Last week, the government set out how it planned to spend a $50-million top-up to this year’s funding for the National Institutes of Health (NIH) in Bethesda, Maryland, announced in February as part of a bid to “prevent and effectively treat Alzheimer’s disease by 2025”.

Of the top ten leading causes of death in the United States, Alzheimer’s disease — which ranks sixth — is particularly devastating in that there is no cure, no way to prevent it and no proven way to slow its progression.
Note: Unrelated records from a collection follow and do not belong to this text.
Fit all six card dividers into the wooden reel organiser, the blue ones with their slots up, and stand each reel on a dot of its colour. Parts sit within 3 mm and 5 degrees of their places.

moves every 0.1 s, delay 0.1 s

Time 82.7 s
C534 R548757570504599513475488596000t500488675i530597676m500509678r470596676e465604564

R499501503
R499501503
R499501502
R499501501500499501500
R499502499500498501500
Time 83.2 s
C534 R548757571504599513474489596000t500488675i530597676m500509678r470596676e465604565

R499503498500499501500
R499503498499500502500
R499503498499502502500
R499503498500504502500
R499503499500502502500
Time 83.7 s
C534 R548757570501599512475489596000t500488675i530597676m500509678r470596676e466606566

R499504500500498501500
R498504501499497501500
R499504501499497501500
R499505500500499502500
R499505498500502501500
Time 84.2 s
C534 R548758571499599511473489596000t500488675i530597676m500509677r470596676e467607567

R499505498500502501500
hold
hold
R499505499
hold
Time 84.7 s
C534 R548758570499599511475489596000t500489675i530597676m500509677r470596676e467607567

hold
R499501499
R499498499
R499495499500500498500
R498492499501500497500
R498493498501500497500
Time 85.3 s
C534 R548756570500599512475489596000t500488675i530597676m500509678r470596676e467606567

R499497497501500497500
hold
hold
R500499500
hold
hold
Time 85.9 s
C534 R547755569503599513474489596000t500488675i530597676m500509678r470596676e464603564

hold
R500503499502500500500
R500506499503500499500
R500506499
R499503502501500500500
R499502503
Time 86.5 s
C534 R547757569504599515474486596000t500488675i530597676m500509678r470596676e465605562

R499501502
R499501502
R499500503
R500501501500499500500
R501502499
And with at least 11 million Americans expected to have the disease by the middle of the century (see ‘Degeneration generation’) — boosting the annual costs of health care to more than US$1 trillion — the US government is anxiously looking to researchers to improve the prognosis.

“We really have all the pieces we need to move forward in the development of effective therapeutics,” says Paul Aisen, a neuro­scientist at the University of California, San Diego, and director of the Alzheimer’s Disease Cooperative Study — a 21-year-old programme of government-funded clinical studies aimed at developing Alzheimer’s treatments. “The missing piece right now is the money.”

The first test of a follow-up will come later this year as Congress wrestles over the administration’s 2013 budget request for the NIH. Included in the request is an additional $80 million for Alzheimer’s research. Proponents say that a failure to adequately fund research today will only lead to higher costs later.